秦秣當時走得飛快,可剛到寢室樓下,就回過了神來。
江遠寒頭一次認出她,可能是詐出來的。他那時候叫了一聲“遲遲”,秦秣沒反對,不就是預設麼?
至於她這個面紗,其實有根沒有已經沒多大差別了。因為當時他就站在王子毓的身邊,再加上同來的還有張馨靈和錢曉,剩下來她的身份,只要是稍稍留心的人都能猜出來。江遠寒要真是有意要找她,費點功夫就能出結果。
秦秣想通後又覺得好笑,江師兄也沒到面目可憎的地步,相反兩人交情還不錯,她躲個什麼呢?
“小師妹,你這下無話可說了吧?”等秦秣從外國文學那側書架上取出一本《基督山伯爵》,坐到一張桌子邊上後,江遠寒也就順勢坐到她旁邊,衝她擠眉弄眼,得意地嘴角歪歪。
秦秣翻開書頁,豎起一根食指到嘴前,輕“噓”了一聲,示意他安靜。
江遠寒便呆呆地看著秦秣,看她手掌小小,手指纖長圓潤;看她嘴唇紅得輕透,好似初開的杏花;看她肌膚雪白如玉,乾淨得彷彿塵埃難惹;看她眉眼清淡,靈動得如有水墨勾勒。
他看了許久,見秦秣始終低頭看書,也就只能不捨地挪開目光,漫不經心地翻開手中的《雕月》。
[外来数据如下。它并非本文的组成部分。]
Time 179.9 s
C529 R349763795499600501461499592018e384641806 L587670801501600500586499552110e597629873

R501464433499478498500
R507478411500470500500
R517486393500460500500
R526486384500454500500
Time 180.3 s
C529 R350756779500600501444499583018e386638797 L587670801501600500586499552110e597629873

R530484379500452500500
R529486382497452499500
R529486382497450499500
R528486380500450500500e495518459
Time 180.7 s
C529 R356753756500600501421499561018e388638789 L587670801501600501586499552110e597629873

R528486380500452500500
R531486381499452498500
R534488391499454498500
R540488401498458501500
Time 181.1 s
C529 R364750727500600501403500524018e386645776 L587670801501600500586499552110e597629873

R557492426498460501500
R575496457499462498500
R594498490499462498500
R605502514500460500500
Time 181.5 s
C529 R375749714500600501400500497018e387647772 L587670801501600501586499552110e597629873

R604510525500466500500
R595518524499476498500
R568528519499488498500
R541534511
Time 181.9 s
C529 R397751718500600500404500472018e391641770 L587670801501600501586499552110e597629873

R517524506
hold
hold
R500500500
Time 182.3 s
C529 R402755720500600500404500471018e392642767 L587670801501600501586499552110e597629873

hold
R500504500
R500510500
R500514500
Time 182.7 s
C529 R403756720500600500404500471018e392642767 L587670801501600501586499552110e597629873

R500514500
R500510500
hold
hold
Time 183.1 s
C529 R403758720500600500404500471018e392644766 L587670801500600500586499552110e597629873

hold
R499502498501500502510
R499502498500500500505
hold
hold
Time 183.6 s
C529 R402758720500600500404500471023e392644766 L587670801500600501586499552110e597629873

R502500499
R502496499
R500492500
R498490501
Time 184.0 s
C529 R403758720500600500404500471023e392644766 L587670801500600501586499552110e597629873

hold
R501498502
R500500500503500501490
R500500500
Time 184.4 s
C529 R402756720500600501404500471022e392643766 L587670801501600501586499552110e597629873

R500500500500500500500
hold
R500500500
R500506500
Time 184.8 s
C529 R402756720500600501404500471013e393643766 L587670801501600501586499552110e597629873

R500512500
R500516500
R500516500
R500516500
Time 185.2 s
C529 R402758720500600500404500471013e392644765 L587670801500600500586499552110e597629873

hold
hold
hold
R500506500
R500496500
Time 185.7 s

“哎……”還沒看幾個字,江遠寒又忍不住移動手臂,用手肘輕碰秦秣的手肘。
秦秣側過頭,微微皺眉看向他。
“我說,第一眼看到你,還真的很一般。”江遠寒嘴角上斜,又扯出一個痞裡痞氣的笑容。
秦秣笑了笑,點頭。
江遠寒有些挫敗的說:“可是怎麼越看就越移不開眼了呢?沒見你會什麼魔法呀!”
秦秣微微一笑,搖頭,繼續轉回去看書。
要說一個人好不好看,就是天生的容貌,後天就得看肌膚、看氣色,最重要的是看氣質。
秦秣五官並不突出,只是普通北方人的清秀。但她這三年養得好,養出了好顏色,更兼她本身氣質卓然溫雅,能吸引人看上第二眼、第三眼,乃至更多眼。
不知不覺間,她已有了她獨特的美麗。不張揚,不燦爛,只如青春獨放,靜靜馨香。
秦秣本身就沒有注意到這些,她正看書看得入神。西方人的遣詞語法與東方人相差甚遠,兩者的特色風格對比強烈,她看的很有感觸。